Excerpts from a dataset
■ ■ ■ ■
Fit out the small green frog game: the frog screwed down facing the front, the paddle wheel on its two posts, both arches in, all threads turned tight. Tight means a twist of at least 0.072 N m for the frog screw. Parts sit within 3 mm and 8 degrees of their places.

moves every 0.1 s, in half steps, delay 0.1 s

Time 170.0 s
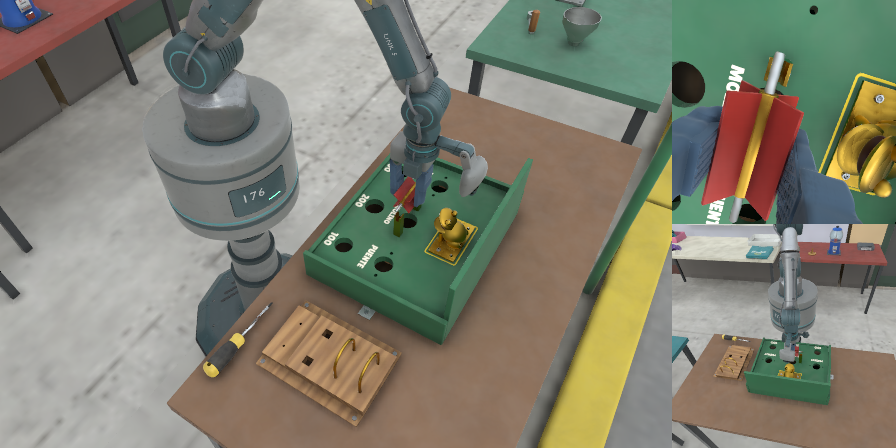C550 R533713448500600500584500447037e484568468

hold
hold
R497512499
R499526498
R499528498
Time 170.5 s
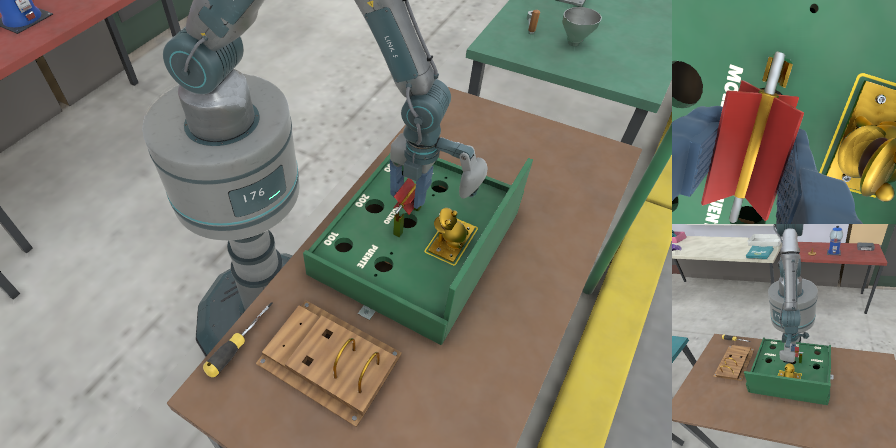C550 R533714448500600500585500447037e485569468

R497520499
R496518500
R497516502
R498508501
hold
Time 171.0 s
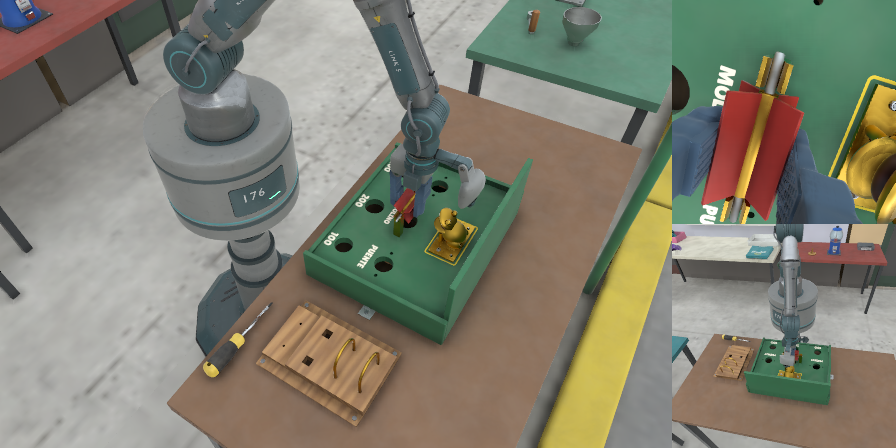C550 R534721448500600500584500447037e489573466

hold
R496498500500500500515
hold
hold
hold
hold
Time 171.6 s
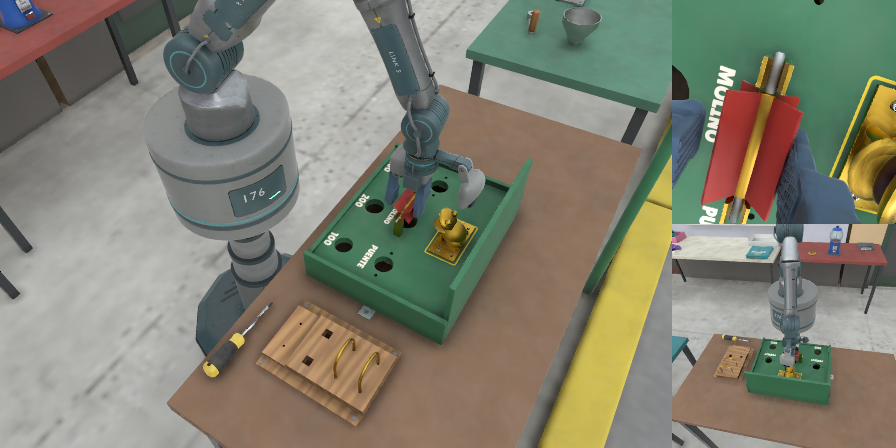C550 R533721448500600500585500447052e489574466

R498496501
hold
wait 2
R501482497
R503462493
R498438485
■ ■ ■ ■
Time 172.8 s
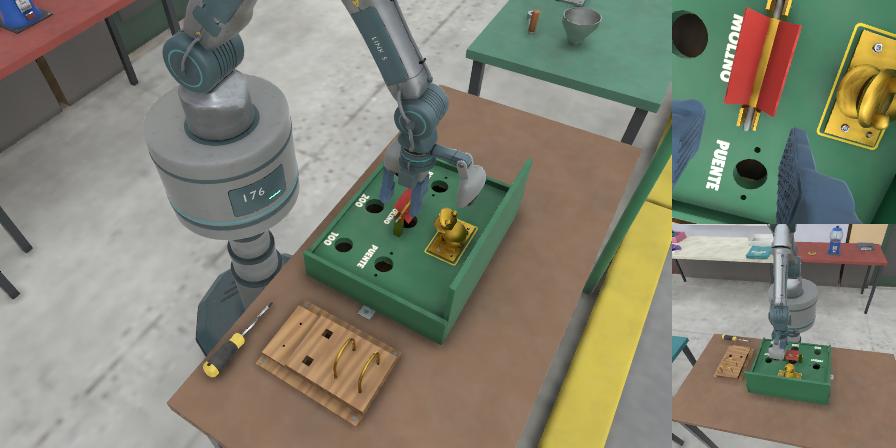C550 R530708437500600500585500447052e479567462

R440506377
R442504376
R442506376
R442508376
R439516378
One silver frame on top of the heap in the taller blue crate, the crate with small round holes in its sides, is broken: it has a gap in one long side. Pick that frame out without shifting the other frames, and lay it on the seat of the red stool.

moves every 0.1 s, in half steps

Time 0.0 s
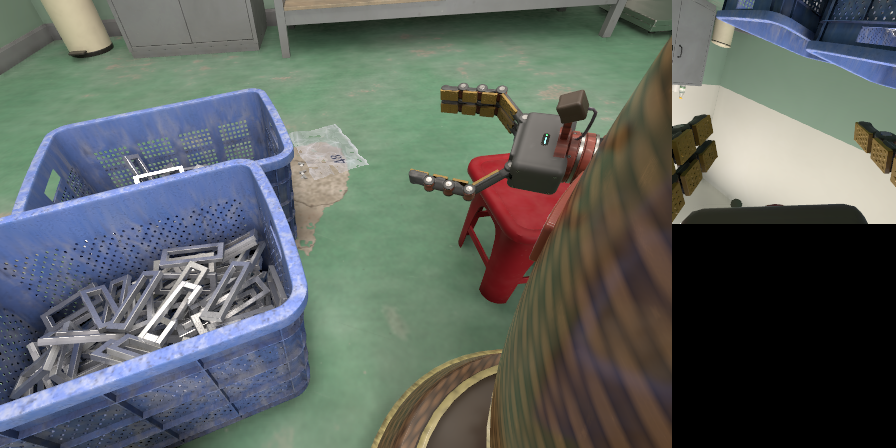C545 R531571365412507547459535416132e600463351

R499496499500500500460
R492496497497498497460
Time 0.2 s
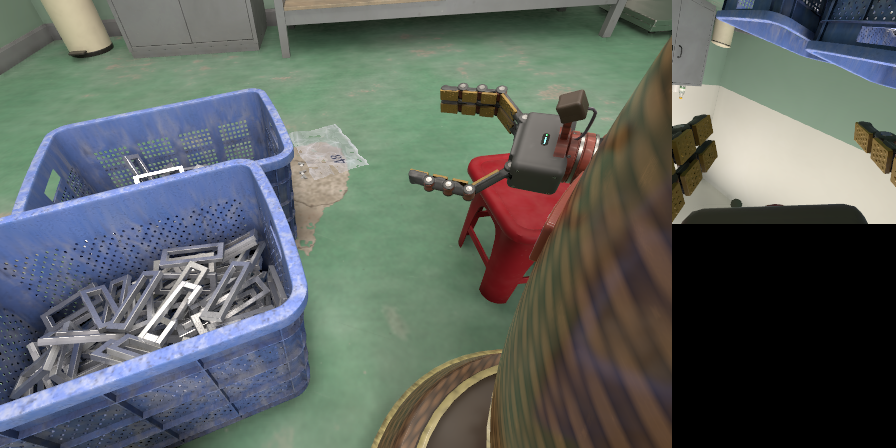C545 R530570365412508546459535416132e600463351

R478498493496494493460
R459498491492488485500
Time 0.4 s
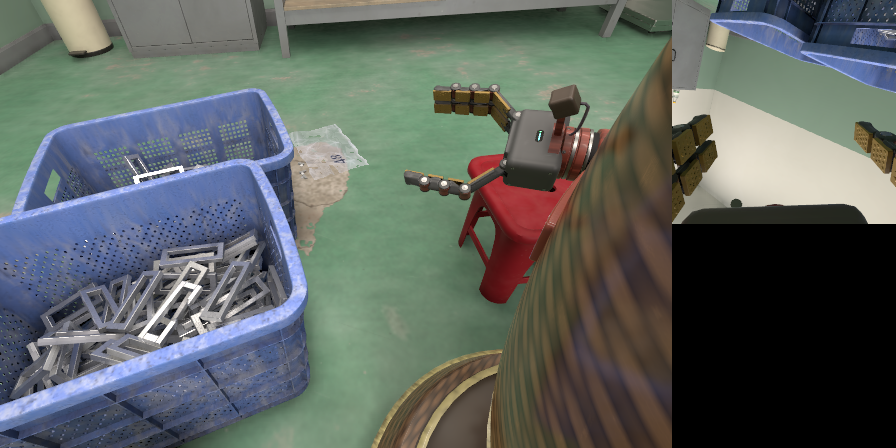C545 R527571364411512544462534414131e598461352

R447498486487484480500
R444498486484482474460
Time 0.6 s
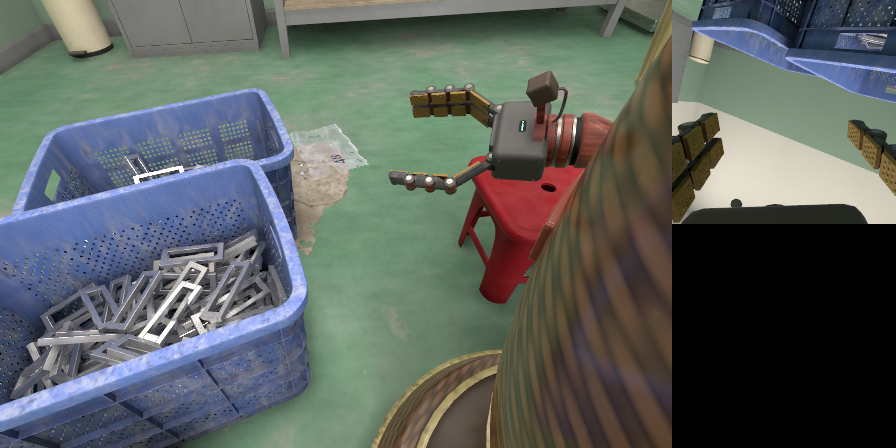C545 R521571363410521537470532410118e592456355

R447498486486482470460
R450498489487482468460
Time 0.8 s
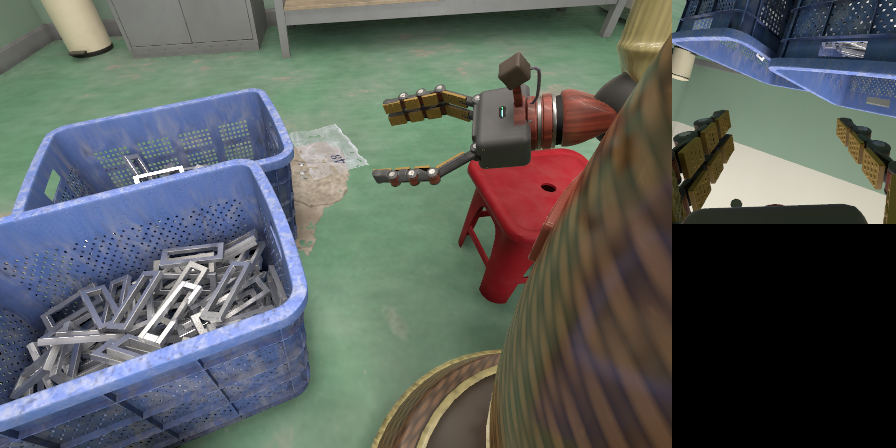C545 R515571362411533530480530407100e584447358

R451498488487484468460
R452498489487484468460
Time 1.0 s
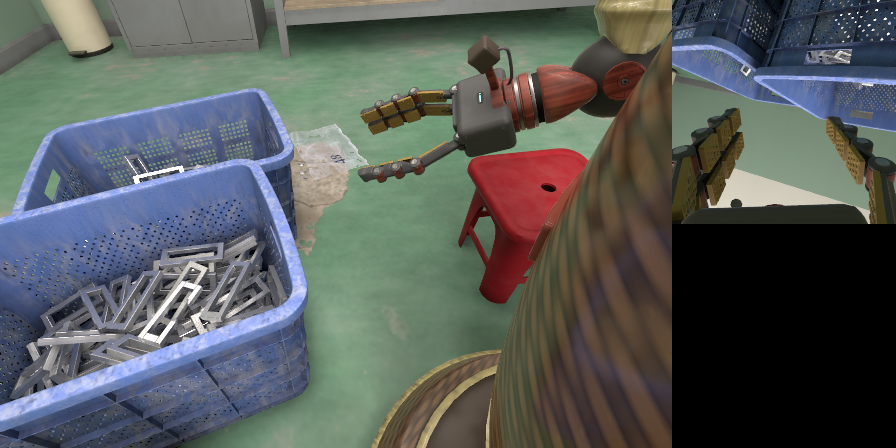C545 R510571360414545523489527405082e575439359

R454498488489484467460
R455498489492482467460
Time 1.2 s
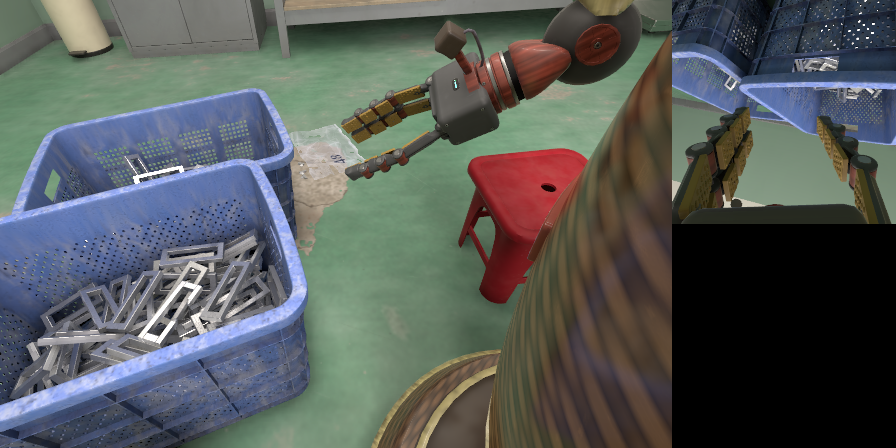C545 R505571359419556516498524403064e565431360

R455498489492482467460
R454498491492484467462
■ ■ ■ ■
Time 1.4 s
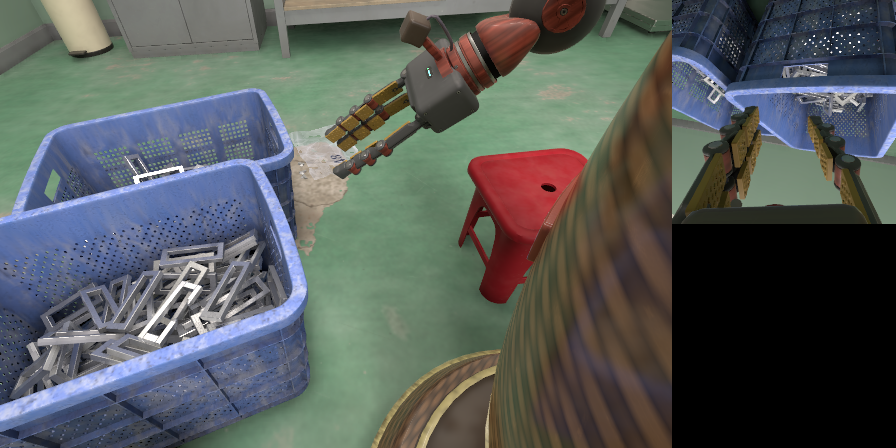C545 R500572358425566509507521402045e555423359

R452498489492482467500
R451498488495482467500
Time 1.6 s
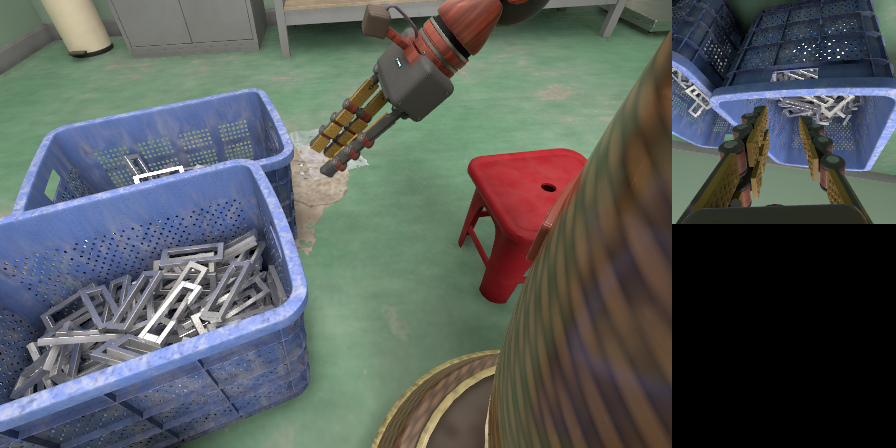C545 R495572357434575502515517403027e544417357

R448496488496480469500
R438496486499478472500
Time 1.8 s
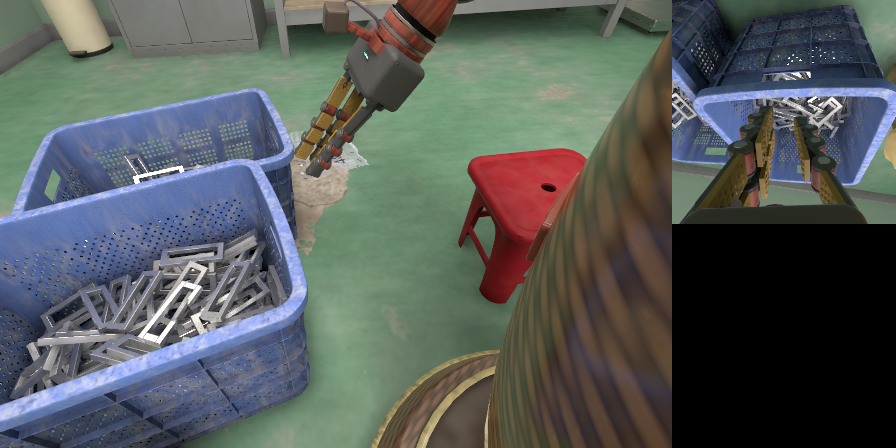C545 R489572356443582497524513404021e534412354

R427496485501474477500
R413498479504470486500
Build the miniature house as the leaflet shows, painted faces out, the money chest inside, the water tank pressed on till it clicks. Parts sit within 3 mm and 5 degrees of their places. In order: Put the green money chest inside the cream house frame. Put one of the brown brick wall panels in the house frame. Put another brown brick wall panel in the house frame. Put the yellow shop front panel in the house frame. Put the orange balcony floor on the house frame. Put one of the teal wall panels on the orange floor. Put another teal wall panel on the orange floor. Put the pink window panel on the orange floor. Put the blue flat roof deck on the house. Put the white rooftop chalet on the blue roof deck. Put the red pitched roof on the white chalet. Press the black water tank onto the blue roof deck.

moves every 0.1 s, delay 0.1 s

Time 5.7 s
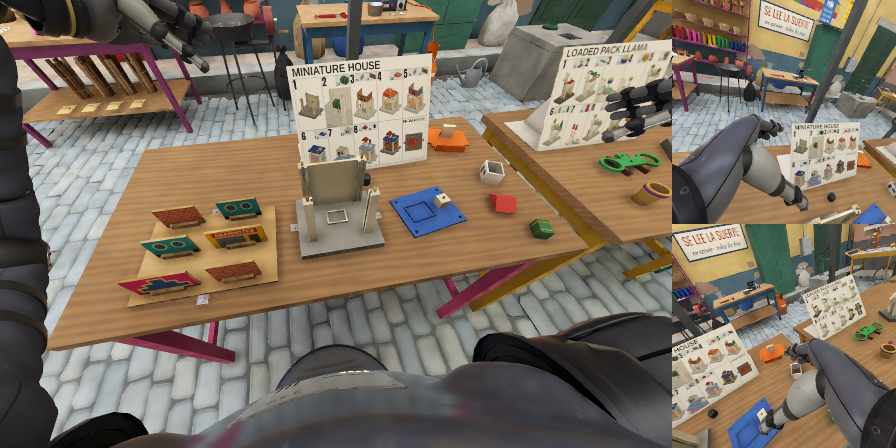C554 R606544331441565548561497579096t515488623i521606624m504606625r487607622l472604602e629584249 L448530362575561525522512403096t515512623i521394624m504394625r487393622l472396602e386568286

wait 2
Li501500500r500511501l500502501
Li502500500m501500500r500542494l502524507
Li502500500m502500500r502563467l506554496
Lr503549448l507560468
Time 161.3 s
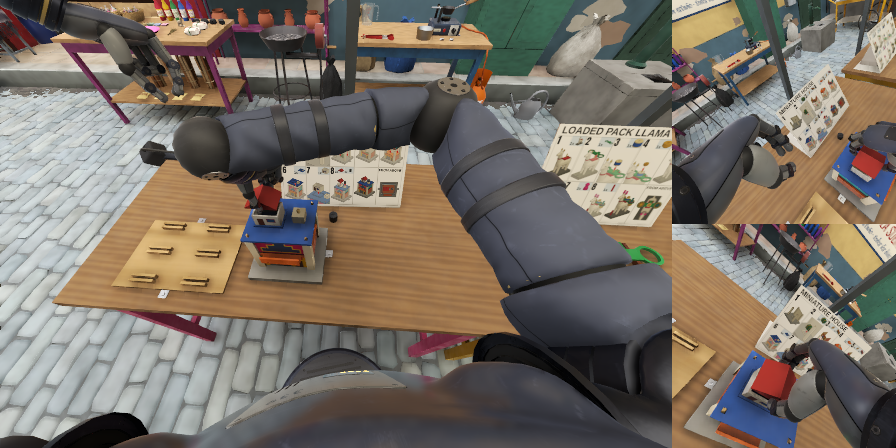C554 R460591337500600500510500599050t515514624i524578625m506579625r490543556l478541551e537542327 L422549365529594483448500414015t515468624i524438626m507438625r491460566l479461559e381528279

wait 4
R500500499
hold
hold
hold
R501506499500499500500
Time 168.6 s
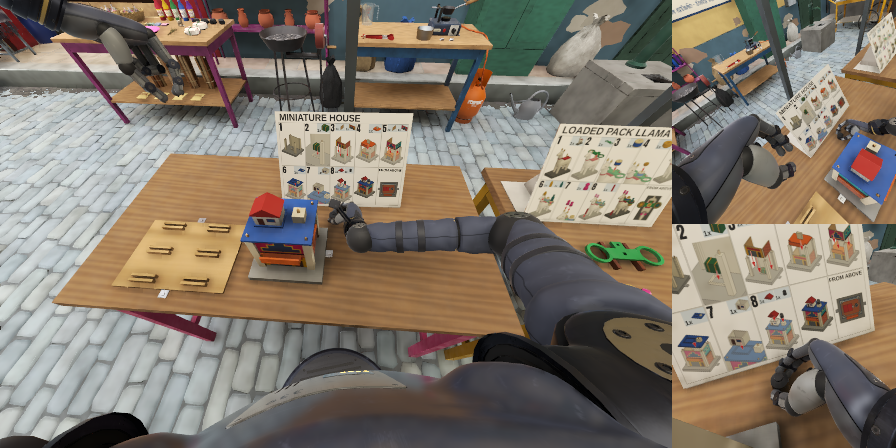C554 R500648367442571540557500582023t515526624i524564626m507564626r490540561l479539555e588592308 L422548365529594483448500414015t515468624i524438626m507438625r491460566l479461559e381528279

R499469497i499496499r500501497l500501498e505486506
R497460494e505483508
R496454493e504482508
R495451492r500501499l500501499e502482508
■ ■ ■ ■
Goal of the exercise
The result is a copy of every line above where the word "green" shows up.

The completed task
Fit out the small green frog game: the frog screwed down facing the front, the paddle wheel on its two posts, both arches in, all threads turned tight. Tight means a twist of at least 0.072 N m for the frog screw. Parts sit within 3 mm and 8 degrees of their places.
Build the miniature house as the leaflet shows, painted faces out, the money chest inside, the water tank pressed on till it clicks. Parts sit within 3 mm and 5 degrees of their places. In order: Put the green money chest inside the cream house frame. Put one of the brown brick wall panels in the house frame. Put another brown brick wall panel in the house frame. Put the yellow shop front panel in the house frame. Put the orange balcony floor on the house frame. Put one of the teal wall panels on the orange floor. Put another teal wall panel on the orange floor. Put the pink window panel on the orange floor. Put the blue flat roof deck on the house. Put the white rooftop chalet on the blue roof deck. Put the red pitched roof on the white chalet. Press the black water tank onto the blue roof deck.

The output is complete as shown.